The seizure of fake pills happened July 5 at an Inglewood residence identified during an investigation of drug trafficking linked to the international Sinaloa Cartel, the Drug Enforcement Administration said in a statement. Agents served a search warrant at the home and found the pills, which were intended for retail distribution, the DEA said.

“This massive seizure disrupted the flow of dangerous amounts of fentanyl into our streets and probably saved many lives,” DEA special agent Bill Bodner said in the statement. "A staggering number of teens and young adults are unaware that they are ingesting fentanyl in these fake pills and are being poisoned.”

The investigation by Los Angeles and New York DEA agents, along with the Hawthorne (California) Police Department, is ongoing and has already uncovered a network of Southern California drug couriers and stash house managers who distribute drugs, the DEA said. 

The Los Angeles-area bust – an estimated $15 million to $20 million in street value – came just days after Mexican authorities seized more than a half a ton of fentanyl in the state of Sinaloa.
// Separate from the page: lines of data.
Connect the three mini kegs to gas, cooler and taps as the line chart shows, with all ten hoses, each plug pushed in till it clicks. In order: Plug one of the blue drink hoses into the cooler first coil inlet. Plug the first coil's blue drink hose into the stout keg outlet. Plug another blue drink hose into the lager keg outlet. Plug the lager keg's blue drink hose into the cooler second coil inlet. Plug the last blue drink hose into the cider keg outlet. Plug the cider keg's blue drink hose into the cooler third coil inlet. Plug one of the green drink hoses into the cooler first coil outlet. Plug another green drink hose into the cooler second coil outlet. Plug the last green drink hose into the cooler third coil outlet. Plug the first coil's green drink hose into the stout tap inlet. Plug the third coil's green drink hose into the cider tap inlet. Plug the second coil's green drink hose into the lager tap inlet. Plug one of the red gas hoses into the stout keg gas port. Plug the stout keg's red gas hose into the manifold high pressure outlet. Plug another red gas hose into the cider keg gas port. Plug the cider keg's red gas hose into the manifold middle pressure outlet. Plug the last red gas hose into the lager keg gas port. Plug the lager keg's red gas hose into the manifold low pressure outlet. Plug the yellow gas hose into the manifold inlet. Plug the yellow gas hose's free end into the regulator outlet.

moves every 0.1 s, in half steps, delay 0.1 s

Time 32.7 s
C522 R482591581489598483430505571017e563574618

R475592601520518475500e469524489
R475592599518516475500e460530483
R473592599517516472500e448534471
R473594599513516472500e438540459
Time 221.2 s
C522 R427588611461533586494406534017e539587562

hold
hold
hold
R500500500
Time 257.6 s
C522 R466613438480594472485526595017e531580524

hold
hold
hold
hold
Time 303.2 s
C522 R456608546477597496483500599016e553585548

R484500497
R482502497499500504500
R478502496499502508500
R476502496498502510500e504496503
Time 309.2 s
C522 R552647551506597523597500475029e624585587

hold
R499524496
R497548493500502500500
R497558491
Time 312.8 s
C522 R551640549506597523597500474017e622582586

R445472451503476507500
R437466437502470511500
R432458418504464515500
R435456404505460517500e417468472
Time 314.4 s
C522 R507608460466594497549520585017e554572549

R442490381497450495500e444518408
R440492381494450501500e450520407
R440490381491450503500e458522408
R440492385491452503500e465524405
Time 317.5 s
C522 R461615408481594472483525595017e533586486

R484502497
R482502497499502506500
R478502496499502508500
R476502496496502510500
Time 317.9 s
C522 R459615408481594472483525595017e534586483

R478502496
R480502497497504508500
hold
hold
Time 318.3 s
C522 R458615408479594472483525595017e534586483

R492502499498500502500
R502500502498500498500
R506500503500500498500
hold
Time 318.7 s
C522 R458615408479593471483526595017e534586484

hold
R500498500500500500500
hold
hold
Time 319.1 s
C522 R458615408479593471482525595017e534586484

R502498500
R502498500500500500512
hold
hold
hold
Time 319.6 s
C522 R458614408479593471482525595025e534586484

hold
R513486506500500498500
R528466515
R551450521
Valued at about $230 million, it was the largest fentanyl drug bust in the country’s history.

Fentanyl, which is a synthetic opiate, is 80 to 100 times stronger than morphine. It's less expensive than other opioids and is mixed into other drugs and made into pills that look like oxycodone, Xanax or Adderall. American deaths from fentanyl increased 23% to account for two-thirds of overdoses last year, according to data from the Centers for Disease Control and Prevention.

Even before this bust, Los Angeles DEA agents had seized about 1.5 million fentanyl pills in the first four months of 2022, up 64% over the same period last year, the agency said.

Mexican “transnational criminal organizations” have been producing more fentanyl than before and smuggling it across the U.S. border, the DEA said in a report in 2020. Mexico and China are the primary sources of fentanyl trafficked directly into the United States, the report says.